В ходе выяснения родословной неизбежно возникали сюжеты, зацепившись за которые можно было уже по ходу беседы перенаправлять разговор на новые темы. Чей-то дед оказывался аксакалом, чей-то отец — муллой, чьим-то родственником был бригадир или раис, у одного было необычное имя, у другого — прозвище, у третьего не было детей, и он взял на воспитание сына брата, кто-то имел несколько жен, кто-то уехал в Адрасман, кто-то стал учителем. Такого рода упоминания служили, при тактичном дирижировании беседой, вполне естественным поводом для более основательного проникновения в воспоминания и образ мыслей человека.
По мере того как число больших и маленьких (иногда на бегу) интервью и просто задушевных разговоров, предваряющих или завершающих интервью, увеличивалось, стало обнаруживаться, что большинство из них так или иначе между собой пересекаются — ссылками на определенные имена и события, которые, очевидно, были сквозными и в какой-то степени объединяли ошобинцев. Повторялись, к примеру, имена Рахманкула, Ортык-аксакала Умурзакова и история свержения последнего, рассказ о конфликте мулл в начале 1990-х годов и так далее. Я решил именно эти имена и события сделать главными объектами своего исследования, после чего начал сознательно разворачивать разговоры с информаторами в интересующую меня сторону, добиваясь от них любых воспоминаний и просто суждений в связи с этими темами и одновременно сохраняя родословно-биографическую канву беседы.
Мне как исследователю хотелось услышать от местных жителей развернутые рассказы и объяснения, которые можно было бы пересказать и даже процитировать (хотя отсутствие звукозаписывающей техники не позволяло делать полноценной записи интервью). Я искал насыщенности, последовательности и ясности в такого рода нарративах, поэтому своими вопросами всячески провоцировал и подталкивал собеседников к тому, чтобы они создавали собственные интерпретации. Но для самих людей перечисленные критерии не были теми принципами, которыми они дорожили и которых придерживались. Для них скорее были важны половинчатость, двусмысленность и противоречивость, позволявшие более гибко реагировать на контекст коммуникации, на состав участников разговора, их социальный статус, манипулировать ожидаемыми и неожиданными эффектами. Даже умолчание являлось способом что-то сказать или дать нечто понять, хотя, разумеется, для меня оно означало, что я пропускаю какой-то знак, не прочитываю его и не кладу в свою копилку фактов.

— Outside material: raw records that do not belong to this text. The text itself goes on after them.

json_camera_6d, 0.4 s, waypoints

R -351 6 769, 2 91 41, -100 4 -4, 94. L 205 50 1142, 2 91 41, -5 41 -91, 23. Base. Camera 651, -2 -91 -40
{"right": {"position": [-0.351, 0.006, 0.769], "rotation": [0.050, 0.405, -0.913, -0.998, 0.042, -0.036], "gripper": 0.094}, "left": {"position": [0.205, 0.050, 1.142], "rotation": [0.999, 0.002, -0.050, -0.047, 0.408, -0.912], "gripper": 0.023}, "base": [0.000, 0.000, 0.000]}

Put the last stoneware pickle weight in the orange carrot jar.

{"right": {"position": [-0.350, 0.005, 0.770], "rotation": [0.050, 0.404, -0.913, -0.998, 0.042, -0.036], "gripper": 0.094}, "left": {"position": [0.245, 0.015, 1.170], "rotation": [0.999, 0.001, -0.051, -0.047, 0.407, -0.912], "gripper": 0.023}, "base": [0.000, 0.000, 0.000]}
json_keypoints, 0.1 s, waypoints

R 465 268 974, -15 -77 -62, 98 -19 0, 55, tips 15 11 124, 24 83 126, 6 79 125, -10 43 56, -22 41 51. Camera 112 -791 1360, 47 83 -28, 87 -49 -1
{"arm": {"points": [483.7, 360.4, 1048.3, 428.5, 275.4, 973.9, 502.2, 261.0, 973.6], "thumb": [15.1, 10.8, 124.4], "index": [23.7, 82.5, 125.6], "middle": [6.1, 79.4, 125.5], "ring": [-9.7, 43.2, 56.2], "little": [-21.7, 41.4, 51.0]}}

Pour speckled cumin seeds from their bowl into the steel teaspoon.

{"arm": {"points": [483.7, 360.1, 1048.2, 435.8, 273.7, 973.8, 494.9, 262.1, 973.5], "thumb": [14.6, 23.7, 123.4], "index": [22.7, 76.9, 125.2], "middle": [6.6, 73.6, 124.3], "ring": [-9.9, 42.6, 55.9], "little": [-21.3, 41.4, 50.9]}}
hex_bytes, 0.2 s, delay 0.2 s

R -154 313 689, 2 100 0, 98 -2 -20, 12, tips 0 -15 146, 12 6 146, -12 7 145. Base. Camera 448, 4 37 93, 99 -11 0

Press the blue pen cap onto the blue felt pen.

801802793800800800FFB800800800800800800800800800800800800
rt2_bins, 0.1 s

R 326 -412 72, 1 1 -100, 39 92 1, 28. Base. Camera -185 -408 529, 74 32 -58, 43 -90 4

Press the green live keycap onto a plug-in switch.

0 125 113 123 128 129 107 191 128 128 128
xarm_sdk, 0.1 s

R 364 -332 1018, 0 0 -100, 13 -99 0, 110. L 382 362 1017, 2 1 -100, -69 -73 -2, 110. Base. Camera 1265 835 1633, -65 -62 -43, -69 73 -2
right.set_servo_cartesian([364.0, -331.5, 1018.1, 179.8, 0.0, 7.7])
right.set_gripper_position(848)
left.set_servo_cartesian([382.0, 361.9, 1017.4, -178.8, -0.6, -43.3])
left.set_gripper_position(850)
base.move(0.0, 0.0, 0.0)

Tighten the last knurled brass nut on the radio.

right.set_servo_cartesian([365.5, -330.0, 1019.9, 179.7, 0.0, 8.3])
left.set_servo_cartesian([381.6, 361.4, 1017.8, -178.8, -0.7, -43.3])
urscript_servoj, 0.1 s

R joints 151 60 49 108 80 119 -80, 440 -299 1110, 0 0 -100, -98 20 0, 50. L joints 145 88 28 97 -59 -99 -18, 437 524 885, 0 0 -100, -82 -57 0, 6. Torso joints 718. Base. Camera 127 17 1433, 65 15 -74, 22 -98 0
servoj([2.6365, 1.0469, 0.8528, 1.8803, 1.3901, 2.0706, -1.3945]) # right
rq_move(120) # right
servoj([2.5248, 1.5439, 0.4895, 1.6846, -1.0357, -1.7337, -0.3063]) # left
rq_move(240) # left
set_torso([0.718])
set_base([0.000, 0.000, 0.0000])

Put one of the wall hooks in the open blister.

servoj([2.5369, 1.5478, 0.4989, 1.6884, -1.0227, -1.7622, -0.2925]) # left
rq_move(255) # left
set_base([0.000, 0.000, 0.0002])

Кроме редких случаев, когда нарративы уже заранее были продуманы и сообщались мне в готовом и не раз проговоренном виде, я, как правило, общался с информантами, которые путались в своих «показаниях», не могли, начав рассказ, подвести его к завершению и на полпути отклонялись в сторону. Немало было примеров, когда один и тот же человек, с которым я беседовал несколько раз, при каждой нашей встрече добавлял новые детали, а иногда полностью менял всю логику и аргументацию изложения. Нередко в отношении дат или каких-то других фактологических подробностей (кто? сколько? где?) информация от разных людей различалась, поэтому при написании текста я пользовался версией, которая выглядела — наверное, в зависимости от степени сложившегося у меня доверия к тому или иному собеседнику — наиболее правдоподобной.